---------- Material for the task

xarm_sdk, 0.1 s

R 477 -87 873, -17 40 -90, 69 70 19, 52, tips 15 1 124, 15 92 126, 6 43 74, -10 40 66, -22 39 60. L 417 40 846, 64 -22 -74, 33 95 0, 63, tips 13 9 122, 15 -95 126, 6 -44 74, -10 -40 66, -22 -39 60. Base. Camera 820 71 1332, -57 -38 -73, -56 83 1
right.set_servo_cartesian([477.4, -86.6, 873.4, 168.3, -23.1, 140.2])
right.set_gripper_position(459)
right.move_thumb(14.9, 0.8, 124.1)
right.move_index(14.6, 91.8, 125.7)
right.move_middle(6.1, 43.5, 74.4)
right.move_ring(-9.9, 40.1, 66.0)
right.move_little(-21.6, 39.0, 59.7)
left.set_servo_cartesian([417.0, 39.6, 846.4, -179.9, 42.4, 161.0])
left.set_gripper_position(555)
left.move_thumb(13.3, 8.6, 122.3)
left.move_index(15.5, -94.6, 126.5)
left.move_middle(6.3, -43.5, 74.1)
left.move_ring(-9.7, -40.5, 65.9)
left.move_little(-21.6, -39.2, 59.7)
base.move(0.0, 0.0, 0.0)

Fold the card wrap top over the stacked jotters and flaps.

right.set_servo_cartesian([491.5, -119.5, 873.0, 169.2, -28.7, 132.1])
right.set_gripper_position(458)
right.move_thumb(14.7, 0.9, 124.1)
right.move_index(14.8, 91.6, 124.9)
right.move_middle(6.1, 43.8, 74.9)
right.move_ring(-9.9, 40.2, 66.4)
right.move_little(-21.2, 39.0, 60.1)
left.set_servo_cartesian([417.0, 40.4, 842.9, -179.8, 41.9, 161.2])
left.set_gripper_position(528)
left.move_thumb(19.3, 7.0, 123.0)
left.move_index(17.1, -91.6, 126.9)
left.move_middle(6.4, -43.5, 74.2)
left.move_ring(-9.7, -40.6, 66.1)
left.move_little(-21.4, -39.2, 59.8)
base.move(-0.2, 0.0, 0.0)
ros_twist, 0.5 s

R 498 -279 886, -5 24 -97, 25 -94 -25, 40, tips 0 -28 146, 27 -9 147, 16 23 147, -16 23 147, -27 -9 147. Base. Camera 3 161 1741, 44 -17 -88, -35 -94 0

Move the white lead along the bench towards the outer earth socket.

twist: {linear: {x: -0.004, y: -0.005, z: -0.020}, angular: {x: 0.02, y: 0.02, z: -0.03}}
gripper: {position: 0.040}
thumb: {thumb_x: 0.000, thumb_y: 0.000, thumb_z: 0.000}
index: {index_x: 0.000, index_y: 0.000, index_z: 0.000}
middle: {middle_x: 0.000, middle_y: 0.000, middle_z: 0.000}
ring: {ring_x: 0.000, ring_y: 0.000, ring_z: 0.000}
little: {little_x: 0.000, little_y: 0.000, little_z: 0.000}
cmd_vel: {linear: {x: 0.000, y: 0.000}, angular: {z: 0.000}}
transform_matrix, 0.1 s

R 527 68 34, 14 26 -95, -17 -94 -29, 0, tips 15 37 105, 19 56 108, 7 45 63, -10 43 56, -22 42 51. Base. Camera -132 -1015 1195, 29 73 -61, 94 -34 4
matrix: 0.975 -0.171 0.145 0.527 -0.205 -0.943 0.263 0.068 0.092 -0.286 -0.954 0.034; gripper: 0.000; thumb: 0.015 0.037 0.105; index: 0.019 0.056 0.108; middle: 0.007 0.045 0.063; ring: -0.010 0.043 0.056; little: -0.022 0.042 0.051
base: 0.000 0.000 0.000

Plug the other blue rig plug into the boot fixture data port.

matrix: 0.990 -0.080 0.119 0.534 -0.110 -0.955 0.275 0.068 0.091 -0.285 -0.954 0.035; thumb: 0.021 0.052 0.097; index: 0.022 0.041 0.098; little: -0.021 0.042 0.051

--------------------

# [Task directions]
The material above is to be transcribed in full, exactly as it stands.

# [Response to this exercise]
xarm_sdk, 0.1 s

R 477 -87 873, -17 40 -90, 69 70 19, 52, tips 15 1 124, 15 92 126, 6 43 74, -10 40 66, -22 39 60. L 417 40 846, 64 -22 -74, 33 95 0, 63, tips 13 9 122, 15 -95 126, 6 -44 74, -10 -40 66, -22 -39 60. Base. Camera 820 71 1332, -57 -38 -73, -56 83 1
right.set_servo_cartesian([477.4, -86.6, 873.4, 168.3, -23.1, 140.2])
right.set_gripper_position(459)
right.move_thumb(14.9, 0.8, 124.1)
right.move_index(14.6, 91.8, 125.7)
right.move_middle(6.1, 43.5, 74.4)
right.move_ring(-9.9, 40.1, 66.0)
right.move_little(-21.6, 39.0, 59.7)
left.set_servo_cartesian([417.0, 39.6, 846.4, -179.9, 42.4, 161.0])
left.set_gripper_position(555)
left.move_thumb(13.3, 8.6, 122.3)
left.move_index(15.5, -94.6, 126.5)
left.move_middle(6.3, -43.5, 74.1)
left.move_ring(-9.7, -40.5, 65.9)
left.move_little(-21.6, -39.2, 59.7)
base.move(0.0, 0.0, 0.0)

Fold the card wrap top over the stacked jotters and flaps.

right.set_servo_cartesian([491.5, -119.5, 873.0, 169.2, -28.7, 132.1])
right.set_gripper_position(458)
right.move_thumb(14.7, 0.9, 124.1)
right.move_index(14.8, 91.6, 124.9)
right.move_middle(6.1, 43.8, 74.9)
right.move_ring(-9.9, 40.2, 66.4)
right.move_little(-21.2, 39.0, 60.1)
left.set_servo_cartesian([417.0, 40.4, 842.9, -179.8, 41.9, 161.2])
left.set_gripper_position(528)
left.move_thumb(19.3, 7.0, 123.0)
left.move_index(17.1, -91.6, 126.9)
left.move_middle(6.4, -43.5, 74.2)
left.move_ring(-9.7, -40.6, 66.1)
left.move_little(-21.4, -39.2, 59.8)
base.move(-0.2, 0.0, 0.0)
ros_twist, 0.5 s

R 498 -279 886, -5 24 -97, 25 -94 -25, 40, tips 0 -28 146, 27 -9 147, 16 23 147, -16 23 147, -27 -9 147. Base. Camera 3 161 1741, 44 -17 -88, -35 -94 0

Move the white lead along the bench towards the outer earth socket.

twist: {linear: {x: -0.004, y: -0.005, z: -0.020}, angular: {x: 0.02, y: 0.02, z: -0.03}}
gripper: {position: 0.040}
thumb: {thumb_x: 0.000, thumb_y: 0.000, thumb_z: 0.000}
index: {index_x: 0.000, index_y: 0.000, index_z: 0.000}
middle: {middle_x: 0.000, middle_y: 0.000, middle_z: 0.000}
ring: {ring_x: 0.000, ring_y: 0.000, ring_z: 0.000}
little: {little_x: 0.000, little_y: 0.000, little_z: 0.000}
cmd_vel: {linear: {x: 0.000, y: 0.000}, angular: {z: 0.000}}
transform_matrix, 0.1 s

R 527 68 34, 14 26 -95, -17 -94 -29, 0, tips 15 37 105, 19 56 108, 7 45 63, -10 43 56, -22 42 51. Base. Camera -132 -1015 1195, 29 73 -61, 94 -34 4
matrix: 0.975 -0.171 0.145 0.527 -0.205 -0.943 0.263 0.068 0.092 -0.286 -0.954 0.034; gripper: 0.000; thumb: 0.015 0.037 0.105; index: 0.019 0.056 0.108; middle: 0.007 0.045 0.063; ring: -0.010 0.043 0.056; little: -0.022 0.042 0.051
base: 0.000 0.000 0.000

Plug the other blue rig plug into the boot fixture data port.

matrix: 0.990 -0.080 0.119 0.534 -0.110 -0.955 0.275 0.068 0.091 -0.285 -0.954 0.035; thumb: 0.021 0.052 0.097; index: 0.022 0.041 0.098; little: -0.021 0.042 0.051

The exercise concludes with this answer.